Your solution, Sachan, shows two different formulas - one with 'time taken' as a denominator. However, we are not given time taken, not are we given the distance of one lap to calculate time taken per lap - it does not aid in answering the problem.

Gerald Hoskins - 4 years, 11 months ago

Uh Typo, it should be km/h.

Mehul Arora - 4 years, 11 months ago

Sherry Weaver
Jun 28, 2016

SAMBHRANT is correct. Let s=the distance of one lap as we are not given that value. The time to finish the first lap is distance/ speed = s/200. Likewise the second lap thus takes s/120. The total time for both laps is the sum of the two which is (3s+5s)/600 = 2s/150.
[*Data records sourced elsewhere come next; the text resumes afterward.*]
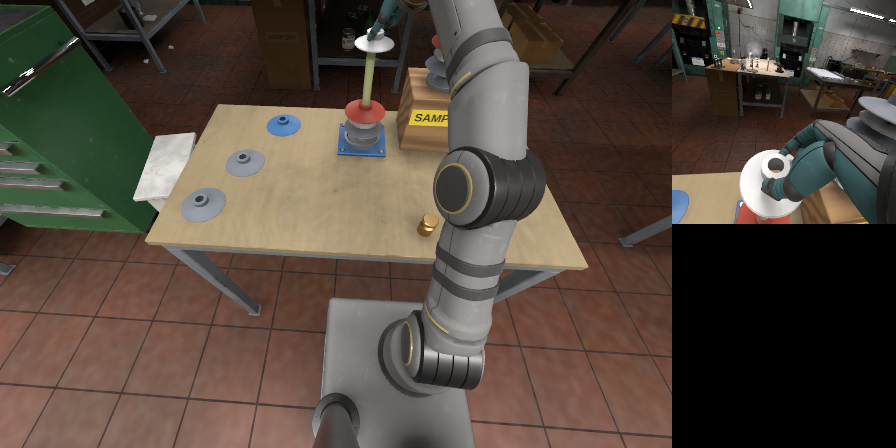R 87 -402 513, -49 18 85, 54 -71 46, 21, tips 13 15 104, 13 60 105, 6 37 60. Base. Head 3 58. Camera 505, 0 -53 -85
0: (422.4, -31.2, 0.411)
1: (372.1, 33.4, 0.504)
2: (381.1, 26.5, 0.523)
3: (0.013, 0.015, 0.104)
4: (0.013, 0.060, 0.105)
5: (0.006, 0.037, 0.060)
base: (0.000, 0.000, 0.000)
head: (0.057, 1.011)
They travelled at the slower speed for a longer period of time. So the slower speed is weighted more heavily in the average than the higher speed.

Stephano Andreas - 4 years, 11 months ago

Jun Arro Estrella
Jun 30, 2016

Just use the harmonic mean formula. Let $a=$ initial speed $b=$ second speed

Harmonic mean tells us that the average velocity is:

$v_{ave}= \ (\frac{2ab}{a+b}$ )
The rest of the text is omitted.